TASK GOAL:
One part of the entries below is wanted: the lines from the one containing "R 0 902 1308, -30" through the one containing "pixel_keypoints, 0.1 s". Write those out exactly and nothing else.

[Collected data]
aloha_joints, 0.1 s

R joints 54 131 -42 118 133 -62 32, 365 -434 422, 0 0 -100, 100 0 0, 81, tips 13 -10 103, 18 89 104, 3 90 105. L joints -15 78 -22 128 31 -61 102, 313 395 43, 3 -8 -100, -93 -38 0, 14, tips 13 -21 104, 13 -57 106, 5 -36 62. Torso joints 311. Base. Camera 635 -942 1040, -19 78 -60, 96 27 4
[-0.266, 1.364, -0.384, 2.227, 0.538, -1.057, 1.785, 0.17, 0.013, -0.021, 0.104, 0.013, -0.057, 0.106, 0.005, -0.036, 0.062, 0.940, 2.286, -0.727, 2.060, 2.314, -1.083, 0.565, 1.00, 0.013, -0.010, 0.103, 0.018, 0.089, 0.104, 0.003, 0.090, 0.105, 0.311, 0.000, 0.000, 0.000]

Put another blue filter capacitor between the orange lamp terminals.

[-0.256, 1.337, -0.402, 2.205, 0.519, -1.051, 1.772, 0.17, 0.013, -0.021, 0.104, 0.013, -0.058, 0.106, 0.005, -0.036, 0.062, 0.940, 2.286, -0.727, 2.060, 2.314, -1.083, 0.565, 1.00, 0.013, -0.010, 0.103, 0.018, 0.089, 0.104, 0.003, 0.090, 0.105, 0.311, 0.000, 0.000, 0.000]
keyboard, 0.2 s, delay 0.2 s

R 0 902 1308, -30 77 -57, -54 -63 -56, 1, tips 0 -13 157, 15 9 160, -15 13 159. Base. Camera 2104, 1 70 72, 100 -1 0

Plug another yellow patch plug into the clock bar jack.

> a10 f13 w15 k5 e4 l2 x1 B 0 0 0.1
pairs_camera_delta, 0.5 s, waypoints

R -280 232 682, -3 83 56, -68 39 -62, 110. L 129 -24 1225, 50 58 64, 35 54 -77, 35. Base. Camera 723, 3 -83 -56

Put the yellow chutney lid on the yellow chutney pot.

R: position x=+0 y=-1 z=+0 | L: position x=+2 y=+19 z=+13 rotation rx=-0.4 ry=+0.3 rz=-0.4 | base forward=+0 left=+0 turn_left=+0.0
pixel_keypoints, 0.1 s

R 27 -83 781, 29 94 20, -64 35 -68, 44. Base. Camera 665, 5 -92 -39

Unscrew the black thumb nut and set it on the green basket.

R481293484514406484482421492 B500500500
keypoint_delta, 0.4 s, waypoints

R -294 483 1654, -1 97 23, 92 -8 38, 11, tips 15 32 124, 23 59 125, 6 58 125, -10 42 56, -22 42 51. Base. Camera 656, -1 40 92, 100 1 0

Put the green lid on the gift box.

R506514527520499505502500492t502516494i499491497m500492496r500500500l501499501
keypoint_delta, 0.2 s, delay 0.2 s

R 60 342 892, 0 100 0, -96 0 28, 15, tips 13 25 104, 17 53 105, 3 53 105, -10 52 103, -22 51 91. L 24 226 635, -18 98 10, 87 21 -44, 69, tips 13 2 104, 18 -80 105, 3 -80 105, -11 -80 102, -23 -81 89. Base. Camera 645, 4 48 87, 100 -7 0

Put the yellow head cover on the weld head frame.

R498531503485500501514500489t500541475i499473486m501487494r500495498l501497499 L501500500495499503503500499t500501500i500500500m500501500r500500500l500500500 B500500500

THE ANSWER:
R 0 902 1308, -30 77 -57, -54 -63 -56, 1, tips 0 -13 157, 15 9 160, -15 13 159. Base. Camera 2104, 1 70 72, 100 -1 0

Plug another yellow patch plug into the clock bar jack.

> a10 f13 w15 k5 e4 l2 x1 B 0 0 0.1
pairs_camera_delta, 0.5 s, waypoints

R -280 232 682, -3 83 56, -68 39 -62, 110. L 129 -24 1225, 50 58 64, 35 54 -77, 35. Base. Camera 723, 3 -83 -56

Put the yellow chutney lid on the yellow chutney pot.

R: position x=+0 y=-1 z=+0 | L: position x=+2 y=+19 z=+13 rotation rx=-0.4 ry=+0.3 rz=-0.4 | base forward=+0 left=+0 turn_left=+0.0
pixel_keypoints, 0.1 s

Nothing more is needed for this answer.